Materialized Views in TerminusDB

I work in data warehousing. When you strip away all the fluff and jargon, a data warehouse is just a set of materialized views. Our work consists of taking data from tables and storing the same data in tables but in a different shape.

The problem of efficiently updating materialized views is as old as the 1986 paper of the same name. The problem is simple to state: A change in a source system table must be converted to a set of changes in the materialized view tables. 30+ years and hundreds of papers later, a general-purpose relational solution is nowhere in sight. Data warehouses still rely on an army of administrators using point-and-click tools to move data in. I think we can confidently say that the relational model is just not up to the task.
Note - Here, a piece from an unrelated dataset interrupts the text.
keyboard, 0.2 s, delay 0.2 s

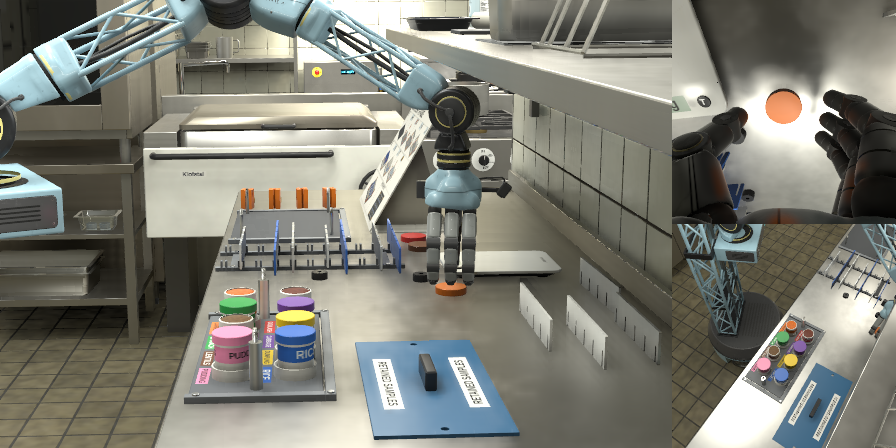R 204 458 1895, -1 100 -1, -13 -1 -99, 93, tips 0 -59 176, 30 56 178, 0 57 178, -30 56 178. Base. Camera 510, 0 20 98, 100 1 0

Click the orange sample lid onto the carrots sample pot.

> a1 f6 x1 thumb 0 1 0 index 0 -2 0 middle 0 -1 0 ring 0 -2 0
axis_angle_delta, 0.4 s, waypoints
Intuitively, I feel that the problem of updating materialized views is solvable with Terminus because Terminus’ query language can be represented as data itself and reasoned about. I’m currently trying to show it, but it will take me a while.

I would appreciate any thoughts or feedback on this topic.

I think Terminus is uniquely positioned to solve this problem once and for all. There’s quite a bit of money on the line too. I would estimate hundreds of millions of dollars are spent annually on point-and-click ETL tools like Informatica PowerCenter. Every sane data warehouse architect hates these tools and knows there must be a better solution…


Materialised view update is very closely related to the study of bidirectional transformation and lenses. The reason for this is that we need a relation that allows us to establish that the original antecedents would yield the modified consequent. This will only be true if we can genuinely produce the same solutions in either direction.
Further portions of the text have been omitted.